Восстание Спартака | страница 9
Спрос на жилье немедленно породил предложение. Рим стремительно и бессистемно застраивается огромными, безобразными инсулами — многоэтажными домами. Римляне были превосходными строителями, их монументальные сооружения пережили века, но инсулы строились без соблюдения строительных норм — ведь требовалось дешевое жилье, к тому же собственникам не выгодно было ремонтировать дома. Проще было дождаться, пока он окончательно обветшает, снести и построить на его месте новый. Пожары и обрушения были обычными явлениями. Победитель Спартака, Марк Красс, составил целое состояние, скупая участки земли под обрушившимися строениями и застраивая их собственными домами. «Таким-то образом большая часть Рима стала его собственностью» (Плутарх).
Между утесами жилых домов вились узкие, кривые улочки, про которые Диодор с иронией писал: «при всем своем могуществе римляне не могут их выпрямить»: «крикливая» Субура, где торговали всем, что может понадобиться небогатому человеку, и жили девушки легкого поведения, Велабр, бывший некогда болотом. Мелкие улочки и переулки зачастую не имели названий, и для незнакомого с городом человека легче легкого было заблудиться в их лабиринте.
Этот город был заполнен беднотой, крикливой, голодной… и решительной. Краткий очерк бесчинств, потрясений, смут эпохи показывает, как мало римляне той поры походили на благоразумных обывателей.

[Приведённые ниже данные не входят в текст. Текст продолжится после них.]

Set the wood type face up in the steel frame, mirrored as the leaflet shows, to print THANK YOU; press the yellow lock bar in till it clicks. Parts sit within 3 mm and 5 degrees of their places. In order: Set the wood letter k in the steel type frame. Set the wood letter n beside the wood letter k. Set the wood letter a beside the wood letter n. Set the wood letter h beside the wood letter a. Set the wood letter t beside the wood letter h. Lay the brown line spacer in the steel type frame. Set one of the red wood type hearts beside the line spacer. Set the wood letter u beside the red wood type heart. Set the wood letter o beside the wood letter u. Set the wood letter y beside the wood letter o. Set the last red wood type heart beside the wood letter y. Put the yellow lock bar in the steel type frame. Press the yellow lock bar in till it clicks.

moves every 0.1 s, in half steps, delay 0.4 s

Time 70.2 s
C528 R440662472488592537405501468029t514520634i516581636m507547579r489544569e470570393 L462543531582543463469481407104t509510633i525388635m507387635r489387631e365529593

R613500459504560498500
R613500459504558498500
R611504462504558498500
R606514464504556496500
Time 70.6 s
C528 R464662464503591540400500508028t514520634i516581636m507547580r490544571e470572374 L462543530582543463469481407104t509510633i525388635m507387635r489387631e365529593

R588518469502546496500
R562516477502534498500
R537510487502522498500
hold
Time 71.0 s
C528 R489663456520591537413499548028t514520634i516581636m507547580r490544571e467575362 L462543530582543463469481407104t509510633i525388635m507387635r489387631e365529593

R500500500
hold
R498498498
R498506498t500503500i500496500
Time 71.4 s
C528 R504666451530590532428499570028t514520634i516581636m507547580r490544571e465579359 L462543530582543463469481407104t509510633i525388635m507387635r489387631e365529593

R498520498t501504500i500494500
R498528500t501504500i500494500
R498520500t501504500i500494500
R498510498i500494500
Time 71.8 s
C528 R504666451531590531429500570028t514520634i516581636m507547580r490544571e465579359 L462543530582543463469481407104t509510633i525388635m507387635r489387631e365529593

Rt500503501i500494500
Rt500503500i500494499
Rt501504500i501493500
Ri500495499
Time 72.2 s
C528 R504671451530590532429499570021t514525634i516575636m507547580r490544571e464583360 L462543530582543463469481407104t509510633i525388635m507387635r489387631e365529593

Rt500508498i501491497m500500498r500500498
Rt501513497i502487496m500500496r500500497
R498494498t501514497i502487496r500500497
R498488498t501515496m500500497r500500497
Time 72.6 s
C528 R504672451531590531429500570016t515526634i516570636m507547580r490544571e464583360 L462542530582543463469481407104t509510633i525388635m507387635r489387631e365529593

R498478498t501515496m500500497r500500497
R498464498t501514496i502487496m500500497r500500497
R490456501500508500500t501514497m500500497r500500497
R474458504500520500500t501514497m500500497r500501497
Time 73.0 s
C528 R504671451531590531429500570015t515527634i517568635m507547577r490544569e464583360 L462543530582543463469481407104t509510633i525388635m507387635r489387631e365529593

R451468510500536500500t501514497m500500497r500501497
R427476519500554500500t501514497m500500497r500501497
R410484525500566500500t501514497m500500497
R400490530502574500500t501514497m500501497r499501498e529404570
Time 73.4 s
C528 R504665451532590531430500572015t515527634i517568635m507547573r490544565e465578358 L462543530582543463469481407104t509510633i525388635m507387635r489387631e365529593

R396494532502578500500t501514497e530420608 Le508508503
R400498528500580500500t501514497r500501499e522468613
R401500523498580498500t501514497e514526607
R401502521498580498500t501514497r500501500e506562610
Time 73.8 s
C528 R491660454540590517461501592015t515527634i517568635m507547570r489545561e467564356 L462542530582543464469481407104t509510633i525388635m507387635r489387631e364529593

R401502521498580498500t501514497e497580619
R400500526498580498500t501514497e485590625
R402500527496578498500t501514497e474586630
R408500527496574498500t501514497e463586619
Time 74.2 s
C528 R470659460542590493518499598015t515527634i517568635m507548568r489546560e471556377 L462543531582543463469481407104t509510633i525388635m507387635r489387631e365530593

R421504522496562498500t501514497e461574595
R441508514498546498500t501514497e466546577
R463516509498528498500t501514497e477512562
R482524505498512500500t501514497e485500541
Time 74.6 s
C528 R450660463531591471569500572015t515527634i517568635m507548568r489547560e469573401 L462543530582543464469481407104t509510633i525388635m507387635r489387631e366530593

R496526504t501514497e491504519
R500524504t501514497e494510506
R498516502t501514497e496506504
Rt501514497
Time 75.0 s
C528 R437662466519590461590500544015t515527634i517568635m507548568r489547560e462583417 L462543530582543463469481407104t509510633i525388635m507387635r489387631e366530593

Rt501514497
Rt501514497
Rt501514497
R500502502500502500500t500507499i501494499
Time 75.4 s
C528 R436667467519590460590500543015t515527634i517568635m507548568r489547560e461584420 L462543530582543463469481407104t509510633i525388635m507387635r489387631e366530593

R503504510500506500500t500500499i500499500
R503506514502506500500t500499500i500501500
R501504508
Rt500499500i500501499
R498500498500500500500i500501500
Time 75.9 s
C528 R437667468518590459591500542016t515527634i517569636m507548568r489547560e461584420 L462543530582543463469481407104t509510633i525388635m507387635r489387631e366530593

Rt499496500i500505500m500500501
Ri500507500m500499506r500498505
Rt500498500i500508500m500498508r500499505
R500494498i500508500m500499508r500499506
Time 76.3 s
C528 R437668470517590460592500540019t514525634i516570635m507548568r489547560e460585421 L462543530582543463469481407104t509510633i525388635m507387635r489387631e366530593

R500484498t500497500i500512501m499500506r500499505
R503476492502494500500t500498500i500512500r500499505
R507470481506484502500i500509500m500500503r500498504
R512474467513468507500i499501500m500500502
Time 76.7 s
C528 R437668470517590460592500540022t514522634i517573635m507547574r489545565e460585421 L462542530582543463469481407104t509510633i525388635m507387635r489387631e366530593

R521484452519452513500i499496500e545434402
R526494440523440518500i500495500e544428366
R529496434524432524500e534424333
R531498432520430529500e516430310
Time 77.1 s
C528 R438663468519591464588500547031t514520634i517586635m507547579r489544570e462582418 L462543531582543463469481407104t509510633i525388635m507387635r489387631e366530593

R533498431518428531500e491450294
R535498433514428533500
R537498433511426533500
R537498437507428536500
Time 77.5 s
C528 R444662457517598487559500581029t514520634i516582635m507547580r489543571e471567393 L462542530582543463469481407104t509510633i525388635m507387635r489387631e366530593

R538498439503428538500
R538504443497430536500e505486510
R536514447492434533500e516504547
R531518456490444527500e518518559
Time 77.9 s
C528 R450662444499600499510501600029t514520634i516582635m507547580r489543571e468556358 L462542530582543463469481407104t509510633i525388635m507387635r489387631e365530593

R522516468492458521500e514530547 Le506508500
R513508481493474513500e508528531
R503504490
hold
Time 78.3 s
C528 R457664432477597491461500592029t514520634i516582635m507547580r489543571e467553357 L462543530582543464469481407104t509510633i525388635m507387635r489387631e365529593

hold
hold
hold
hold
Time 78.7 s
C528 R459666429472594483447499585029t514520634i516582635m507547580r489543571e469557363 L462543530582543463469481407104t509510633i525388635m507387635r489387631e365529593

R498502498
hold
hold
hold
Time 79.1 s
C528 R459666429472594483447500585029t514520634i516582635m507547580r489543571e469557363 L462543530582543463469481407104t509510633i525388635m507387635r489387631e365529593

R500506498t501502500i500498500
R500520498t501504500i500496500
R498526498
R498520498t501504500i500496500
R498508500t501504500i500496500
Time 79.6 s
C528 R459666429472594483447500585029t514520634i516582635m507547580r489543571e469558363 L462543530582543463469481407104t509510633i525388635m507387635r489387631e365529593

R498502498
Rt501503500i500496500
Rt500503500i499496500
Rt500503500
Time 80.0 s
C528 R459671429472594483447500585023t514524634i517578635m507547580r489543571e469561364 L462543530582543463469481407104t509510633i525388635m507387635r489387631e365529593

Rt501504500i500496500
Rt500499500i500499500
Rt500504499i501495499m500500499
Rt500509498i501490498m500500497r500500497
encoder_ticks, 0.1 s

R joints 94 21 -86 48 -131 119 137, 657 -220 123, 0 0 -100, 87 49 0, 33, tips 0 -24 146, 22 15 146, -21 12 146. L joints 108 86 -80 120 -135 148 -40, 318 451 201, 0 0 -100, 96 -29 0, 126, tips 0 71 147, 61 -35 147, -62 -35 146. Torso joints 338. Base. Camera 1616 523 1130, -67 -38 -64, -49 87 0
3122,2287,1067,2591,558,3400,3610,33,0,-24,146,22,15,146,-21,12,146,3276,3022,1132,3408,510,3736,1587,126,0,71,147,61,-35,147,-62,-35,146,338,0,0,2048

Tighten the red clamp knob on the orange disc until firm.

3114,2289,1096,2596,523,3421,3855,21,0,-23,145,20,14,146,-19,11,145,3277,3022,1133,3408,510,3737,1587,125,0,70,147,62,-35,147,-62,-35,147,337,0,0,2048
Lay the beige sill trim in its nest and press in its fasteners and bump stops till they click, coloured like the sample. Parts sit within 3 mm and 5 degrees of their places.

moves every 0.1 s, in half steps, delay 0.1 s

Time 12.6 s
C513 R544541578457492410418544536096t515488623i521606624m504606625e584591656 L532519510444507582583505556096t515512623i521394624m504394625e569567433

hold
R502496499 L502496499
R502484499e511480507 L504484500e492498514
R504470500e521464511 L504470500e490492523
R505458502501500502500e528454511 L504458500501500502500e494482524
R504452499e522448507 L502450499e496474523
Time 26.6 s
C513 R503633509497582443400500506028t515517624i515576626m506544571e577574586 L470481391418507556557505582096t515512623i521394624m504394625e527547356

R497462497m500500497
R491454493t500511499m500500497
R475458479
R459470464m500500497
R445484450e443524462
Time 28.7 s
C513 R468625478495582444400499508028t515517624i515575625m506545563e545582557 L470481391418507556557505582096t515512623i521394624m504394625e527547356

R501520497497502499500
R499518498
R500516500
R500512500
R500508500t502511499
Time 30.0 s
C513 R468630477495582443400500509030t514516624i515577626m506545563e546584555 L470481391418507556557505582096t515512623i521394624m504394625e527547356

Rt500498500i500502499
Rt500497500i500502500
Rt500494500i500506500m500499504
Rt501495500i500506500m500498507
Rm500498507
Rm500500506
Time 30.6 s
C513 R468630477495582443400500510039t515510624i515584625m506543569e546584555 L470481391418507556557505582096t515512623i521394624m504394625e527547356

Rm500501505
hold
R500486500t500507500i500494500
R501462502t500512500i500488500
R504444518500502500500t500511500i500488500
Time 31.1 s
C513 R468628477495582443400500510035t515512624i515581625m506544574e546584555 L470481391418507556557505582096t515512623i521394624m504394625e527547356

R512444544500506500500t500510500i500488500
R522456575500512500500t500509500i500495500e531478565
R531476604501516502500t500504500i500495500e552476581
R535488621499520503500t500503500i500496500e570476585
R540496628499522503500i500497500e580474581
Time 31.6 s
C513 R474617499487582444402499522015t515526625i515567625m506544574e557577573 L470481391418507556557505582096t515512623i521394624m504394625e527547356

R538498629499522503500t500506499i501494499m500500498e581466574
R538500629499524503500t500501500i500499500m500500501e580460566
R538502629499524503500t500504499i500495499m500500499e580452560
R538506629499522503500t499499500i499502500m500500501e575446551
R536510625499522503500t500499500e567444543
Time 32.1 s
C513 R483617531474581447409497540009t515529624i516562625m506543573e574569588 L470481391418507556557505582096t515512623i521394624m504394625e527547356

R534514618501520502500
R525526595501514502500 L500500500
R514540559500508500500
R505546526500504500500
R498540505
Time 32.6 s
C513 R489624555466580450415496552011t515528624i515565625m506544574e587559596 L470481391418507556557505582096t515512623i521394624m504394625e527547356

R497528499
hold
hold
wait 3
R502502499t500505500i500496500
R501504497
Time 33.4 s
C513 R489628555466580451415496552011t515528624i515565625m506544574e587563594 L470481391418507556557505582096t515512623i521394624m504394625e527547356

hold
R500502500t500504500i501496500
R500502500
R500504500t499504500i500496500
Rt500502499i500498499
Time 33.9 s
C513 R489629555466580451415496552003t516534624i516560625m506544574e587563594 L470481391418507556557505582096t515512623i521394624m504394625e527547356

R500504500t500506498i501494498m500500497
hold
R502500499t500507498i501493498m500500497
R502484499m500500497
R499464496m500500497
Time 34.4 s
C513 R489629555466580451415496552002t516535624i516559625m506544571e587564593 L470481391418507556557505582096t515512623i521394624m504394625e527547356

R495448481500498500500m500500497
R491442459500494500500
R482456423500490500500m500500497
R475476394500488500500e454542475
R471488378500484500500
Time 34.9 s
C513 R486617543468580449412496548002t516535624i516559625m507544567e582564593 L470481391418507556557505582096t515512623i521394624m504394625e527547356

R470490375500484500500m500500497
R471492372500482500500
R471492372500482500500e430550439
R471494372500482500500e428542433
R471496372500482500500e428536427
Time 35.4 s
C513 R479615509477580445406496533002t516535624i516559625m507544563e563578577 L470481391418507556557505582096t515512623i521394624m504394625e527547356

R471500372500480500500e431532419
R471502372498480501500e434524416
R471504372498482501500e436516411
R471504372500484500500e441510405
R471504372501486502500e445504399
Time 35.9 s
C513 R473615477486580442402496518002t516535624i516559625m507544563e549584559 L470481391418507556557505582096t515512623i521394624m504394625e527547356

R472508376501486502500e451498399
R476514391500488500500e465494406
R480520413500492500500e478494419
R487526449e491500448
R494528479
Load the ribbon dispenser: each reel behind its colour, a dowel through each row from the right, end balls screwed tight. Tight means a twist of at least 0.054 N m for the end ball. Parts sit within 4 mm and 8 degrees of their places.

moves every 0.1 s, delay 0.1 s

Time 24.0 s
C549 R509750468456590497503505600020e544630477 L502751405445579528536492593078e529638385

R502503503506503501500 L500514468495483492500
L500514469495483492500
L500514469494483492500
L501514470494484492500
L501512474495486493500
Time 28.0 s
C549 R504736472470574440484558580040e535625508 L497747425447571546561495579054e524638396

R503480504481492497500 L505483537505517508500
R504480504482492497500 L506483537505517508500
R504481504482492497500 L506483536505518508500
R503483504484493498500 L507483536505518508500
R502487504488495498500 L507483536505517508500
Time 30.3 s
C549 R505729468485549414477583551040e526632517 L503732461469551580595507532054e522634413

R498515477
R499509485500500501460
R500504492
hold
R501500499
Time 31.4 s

История Рима тех дней пестрит свидетельствами о кровопролитных столкновениях на форуме, дубинках бедноты, отрядах вооруженных людей, которых политические деятели вербовали в качестве своеобразной клаки, гибели магистратов, чья личность с седой старины пользовалась неприкосновенностью. Нельзя сказать, что волнения той эпохи были порождены исключительно имущественным расслоением и не шли дальше забот о справедливом переделе земельной собственности и доходов Республики. То был «бунташный» век Рима, когда взаимная неприязнь полководцев перерастала в войны, политическая карьера стоила головы, в комициях, Сенате, на форуме бушевали страсти.
Сами римляне чувствовали, что перешли некую грань своей истории (указывали даже конкретные годы, например, 146 г.), за которой «судьба безудержно стала изливать свой гнев, и все перемешалось» (Саллюстий). Много пишут о «повреждении нравов» и среди пороков новых дней особенно выделяют властолюбие и жажду обогащения. В самом деле, надо признать, римляне неплохо разбирались в собственной истории, даже в такой ее сложной и неоднозначной части, как современность, где особенно тяжело избегнуть ошибок непосредственного контакта, эмоционального восприятия момента. Если бросить взгляд на величественную галерею образов, выросших в эпоху падения республиканского Рима, обращает на себя внимание единая черта, свойственная им всем: народным трибунам, диктаторам, победоносным полководцам, ораторам, соперникам или друзьям: Марию, Сулле, братьям Гракхам, Цицерону, Помпею Великому — все эти люди безудержно честолюбивы. Все они патриоты и страстно желают могущества и процветания своему Отечеству, но не менее страстно желают они, чтоб могущество и процветание Отечества проистекало именно от них. Они хотят остаться на страницах римской истории, и остаться здесь не одним из многочисленных трибунов или консулов, но отметить ее неповторимым росчерком собственной личности. В их руках мощное оружие — доверие общества, которое как раз в это время испытывает «спрос» на вождей. Это общество состоит из людей энергичных, решительных, готовых убивать и умирать во имя своего вождя. Сочетание двух этих факторов: воли вождя и воли народа превратили римскую историю в череду драматических коллизий, едва не уничтожив само государство.